Our dog Tucker, just had his 7th birthday last Sunday.  As many of you know he is just part of our family.  Katie gets so upset when others don't recognize him as her brother.  He is a very good dog, he has been very loyal to our family.  I am so glad that we decided to keep him and raise him, we had the choice of putting him down when he got hit by a car when he was 6 months old.  Mike decided he would take him duck hunting last Saturday.  We didn't train him to be a hunting dog, he is scared to death of guns and fireworks, so we always thought he wasn't a hunting dog.  I guess the whole hunting thing was just instinct for him, he would lay low in the boat in the camo, he would get frustrated when they wouldn't shoot, as soon as they, Mike and his friend Kenny, would shoot, Tucker would jump out of that boat swim over get the duck and bring it back to Mike.  Mike said it was Awesome to watch.  We are proud of our hunting dog.  He has been begging Mike to go again, he waits by the car every morning.  

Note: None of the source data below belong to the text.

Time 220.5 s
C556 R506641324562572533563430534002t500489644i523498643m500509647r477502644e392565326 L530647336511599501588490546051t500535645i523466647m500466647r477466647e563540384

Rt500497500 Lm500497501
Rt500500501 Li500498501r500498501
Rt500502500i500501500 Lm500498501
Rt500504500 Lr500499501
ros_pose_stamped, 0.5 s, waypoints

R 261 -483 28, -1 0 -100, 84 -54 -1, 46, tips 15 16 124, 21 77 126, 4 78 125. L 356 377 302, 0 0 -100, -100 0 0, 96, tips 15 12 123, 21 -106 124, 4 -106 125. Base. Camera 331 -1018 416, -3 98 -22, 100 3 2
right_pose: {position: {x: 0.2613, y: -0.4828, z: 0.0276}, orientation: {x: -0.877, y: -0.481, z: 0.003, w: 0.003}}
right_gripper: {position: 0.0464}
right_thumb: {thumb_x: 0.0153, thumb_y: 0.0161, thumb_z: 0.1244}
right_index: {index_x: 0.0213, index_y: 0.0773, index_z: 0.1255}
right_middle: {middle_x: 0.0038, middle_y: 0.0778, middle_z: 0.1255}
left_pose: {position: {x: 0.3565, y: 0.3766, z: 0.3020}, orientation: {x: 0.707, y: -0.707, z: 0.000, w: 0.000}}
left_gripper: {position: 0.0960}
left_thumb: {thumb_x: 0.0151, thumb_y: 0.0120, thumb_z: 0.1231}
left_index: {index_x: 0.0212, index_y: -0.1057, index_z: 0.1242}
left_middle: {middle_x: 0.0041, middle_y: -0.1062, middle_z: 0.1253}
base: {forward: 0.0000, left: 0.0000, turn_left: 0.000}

Wednesday, October 8, 2008

My husband


I have been home alone for the past 4 weeks, while my husband has been in Mexico and Australia.  It seemed like forever, now I am so glad that he is home with our family again.  In Mexico he was gone fishing with my brother Keith, they had a blast.  He brought home some shark for Katie to try.  He was home for 2 days then off to Australia.  Australia went really well he says.  He was there promoting the movie, Emma Smith, My Story.  He got to meet with the decedents of Joseph and Emma Smith and introduce their Grandmother to them.  He handed out many Book of Mormons, and seems to be on a real spiritual high.  I am glad to hear that I was missed by the people I had met there 3 years ago.  It was so cute, because Katie knew her dad was being a missionary, she tried telling him that he just needs to play her primary songs, then people would be able to feel that Jesus is true.  :)  He kept busy giving talks and premiering the movie in Sydney and Foster.  I am so thankful to have him home.  He is such a stud, he loves his little family so much.  It is so nice to be able to talk to him whenever I wanted to today, I have been spending lots of time with him, even if we have to watch football all evening long.  If you ever read this honey, I love you.  I am so glad that you have kept all your promises to me in cherishing me, loving me, and treating me like a queen.  I have wrote many e-mail's expressing my love to you, I love you.

Thursday, October 2, 2008

Quarter Pushers

So I went to Chucky Cheese today, Katie earned her hard earned 15 smiley's so her reward was Chucky cheese.  Well I had a coupon for 100 tokens, plus I had bought a gift certificate on city deals, so I was pumped to sit and let Katie and her cousin Haley play while I chill with Kortney. Melinda and Kelsey.  Well, I took a few tokens and started playing the token pusher, before I knew it I had blown 25 tokens in no time at all, and I still wanted to play.  I did earn a ton of tickets for the girls to get prizes, but still, I just kept wanting to play.  I decided that it has to do with Vegas and gambling.  I loved doing the quarter pushers in Vegas, I would get my roll of quarters and blow it all in 1 spot.  Since President Hinckly said no gambling (my excuse was always it is like going the the arcade) I have not done it.  Mike on the other hand has some explaining because I noticed our coin jar is gone right about the time he was driving through Mesquite.  Anyway what I am trying to say I guess is that I am still totally addicted, I kept wanting to do more and more and take all the tokens from the kids.  This is a lame entry I know, but it's just been on my mind tonight.